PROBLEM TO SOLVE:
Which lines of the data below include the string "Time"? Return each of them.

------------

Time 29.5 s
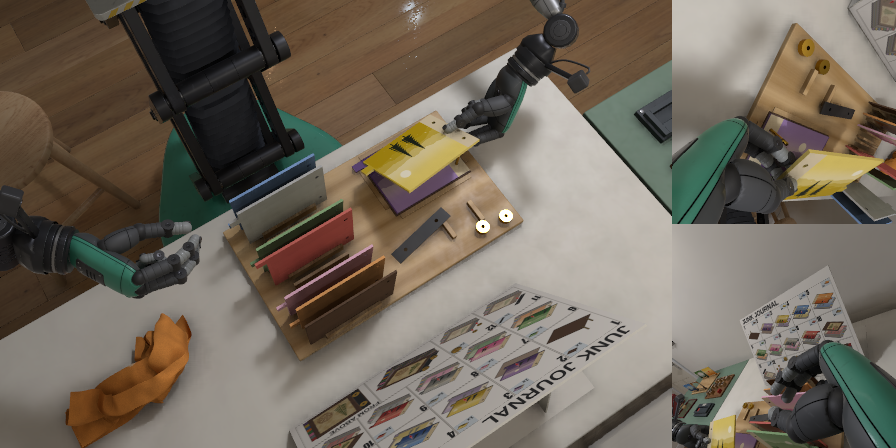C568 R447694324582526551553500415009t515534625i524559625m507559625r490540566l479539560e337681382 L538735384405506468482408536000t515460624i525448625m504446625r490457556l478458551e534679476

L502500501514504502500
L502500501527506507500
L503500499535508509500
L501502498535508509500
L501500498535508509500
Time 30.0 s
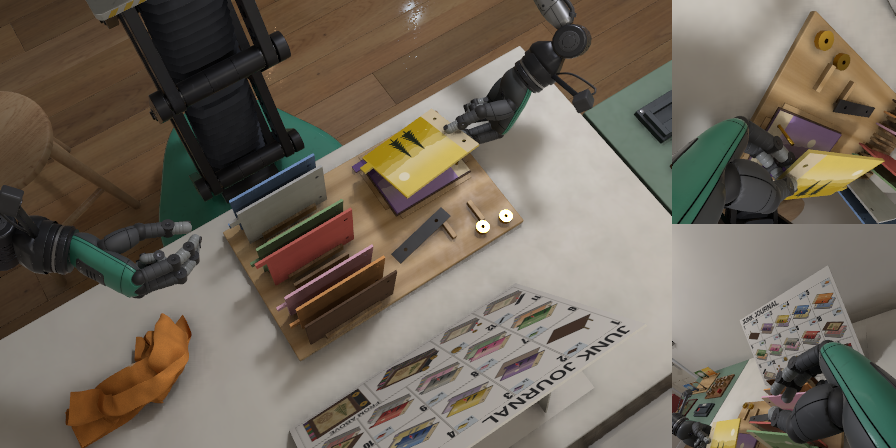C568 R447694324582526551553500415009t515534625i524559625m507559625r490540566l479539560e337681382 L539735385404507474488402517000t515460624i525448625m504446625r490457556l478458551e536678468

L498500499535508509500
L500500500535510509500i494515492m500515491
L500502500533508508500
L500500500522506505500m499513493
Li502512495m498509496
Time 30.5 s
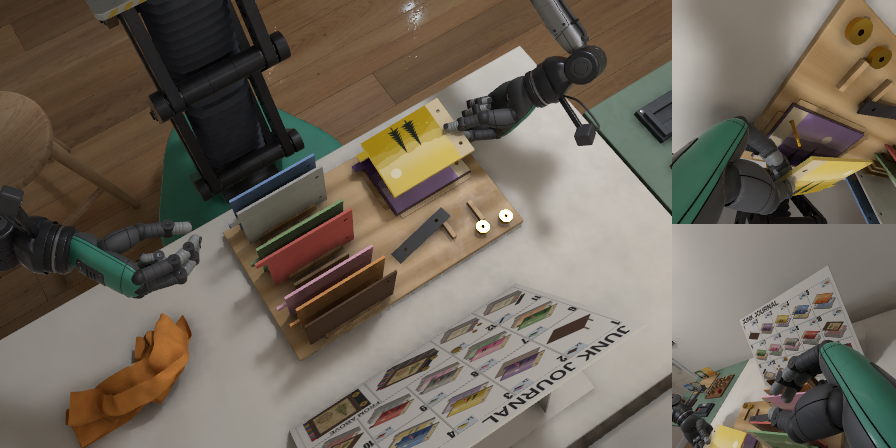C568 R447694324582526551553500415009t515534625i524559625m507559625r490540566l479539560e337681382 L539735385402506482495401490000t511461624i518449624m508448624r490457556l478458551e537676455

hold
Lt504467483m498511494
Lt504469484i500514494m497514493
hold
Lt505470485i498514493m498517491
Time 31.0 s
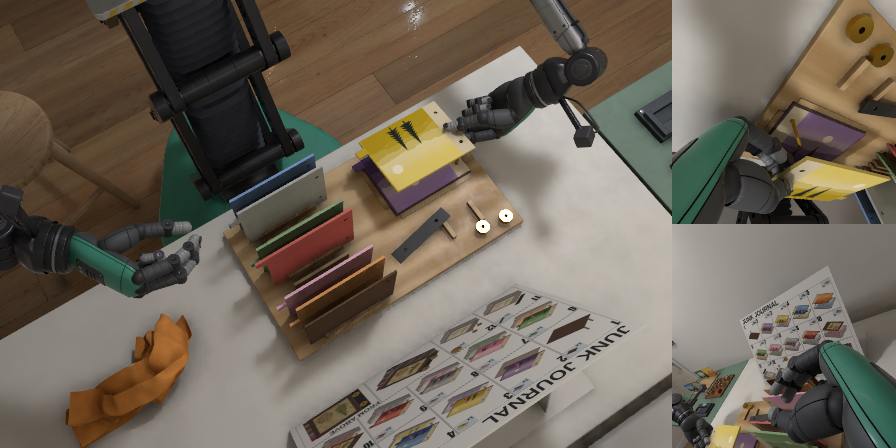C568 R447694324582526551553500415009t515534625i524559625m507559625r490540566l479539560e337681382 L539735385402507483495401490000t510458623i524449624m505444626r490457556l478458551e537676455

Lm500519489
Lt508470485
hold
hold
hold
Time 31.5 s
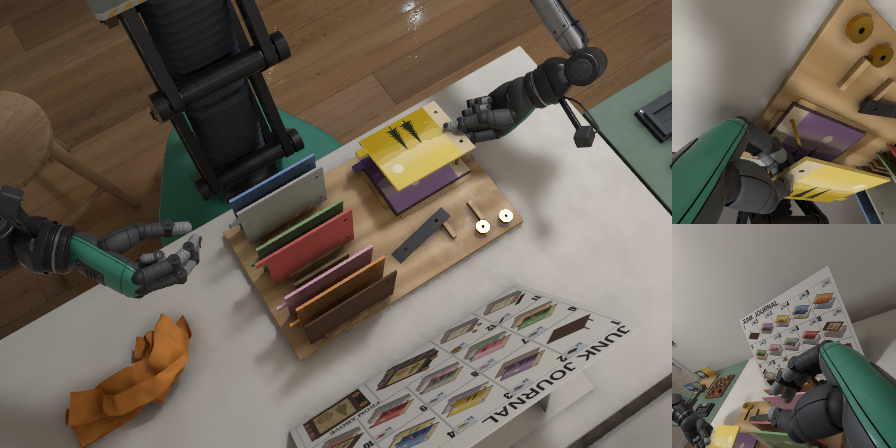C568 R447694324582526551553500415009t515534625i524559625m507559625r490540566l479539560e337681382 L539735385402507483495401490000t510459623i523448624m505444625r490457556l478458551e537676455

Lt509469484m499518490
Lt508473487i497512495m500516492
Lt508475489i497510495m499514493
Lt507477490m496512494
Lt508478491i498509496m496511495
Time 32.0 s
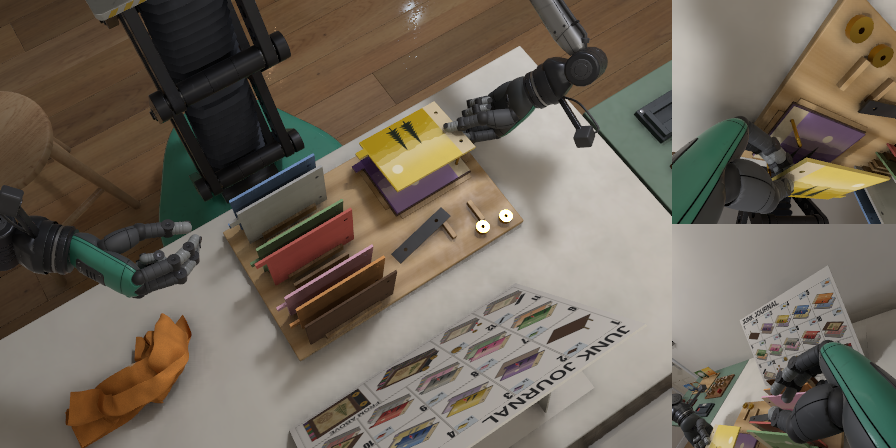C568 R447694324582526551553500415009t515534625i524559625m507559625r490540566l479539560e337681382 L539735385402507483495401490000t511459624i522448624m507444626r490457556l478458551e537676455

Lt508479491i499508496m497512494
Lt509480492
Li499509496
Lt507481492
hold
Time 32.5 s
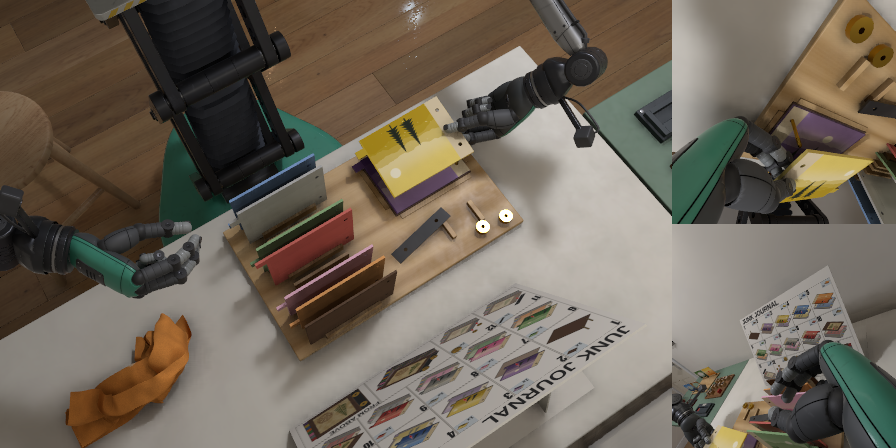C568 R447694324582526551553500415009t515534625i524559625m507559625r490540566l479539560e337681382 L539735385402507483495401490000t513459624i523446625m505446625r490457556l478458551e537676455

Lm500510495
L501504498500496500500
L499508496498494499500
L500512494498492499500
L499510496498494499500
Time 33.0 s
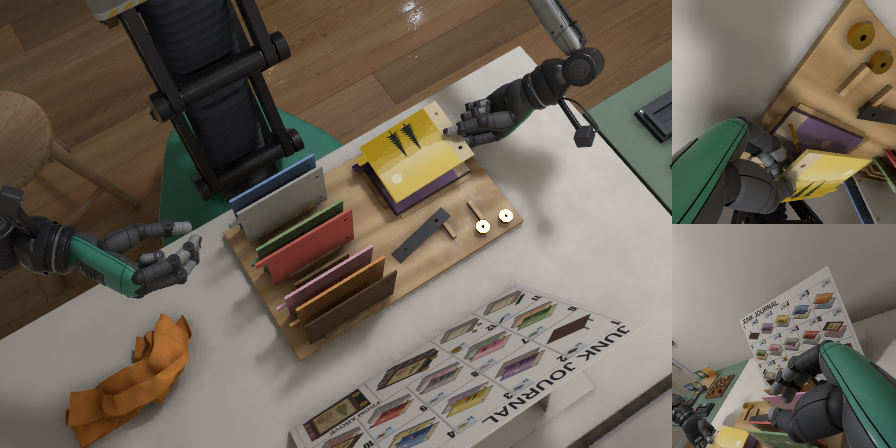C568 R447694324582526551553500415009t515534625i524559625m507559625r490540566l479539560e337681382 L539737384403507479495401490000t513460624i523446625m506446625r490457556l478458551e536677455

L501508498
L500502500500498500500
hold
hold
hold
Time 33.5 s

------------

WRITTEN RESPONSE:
Time 29.5 s
Time 30.0 s
Time 30.5 s
Time 31.0 s
Time 31.5 s
Time 32.0 s
Time 32.5 s
Time 33.0 s
Time 33.5 s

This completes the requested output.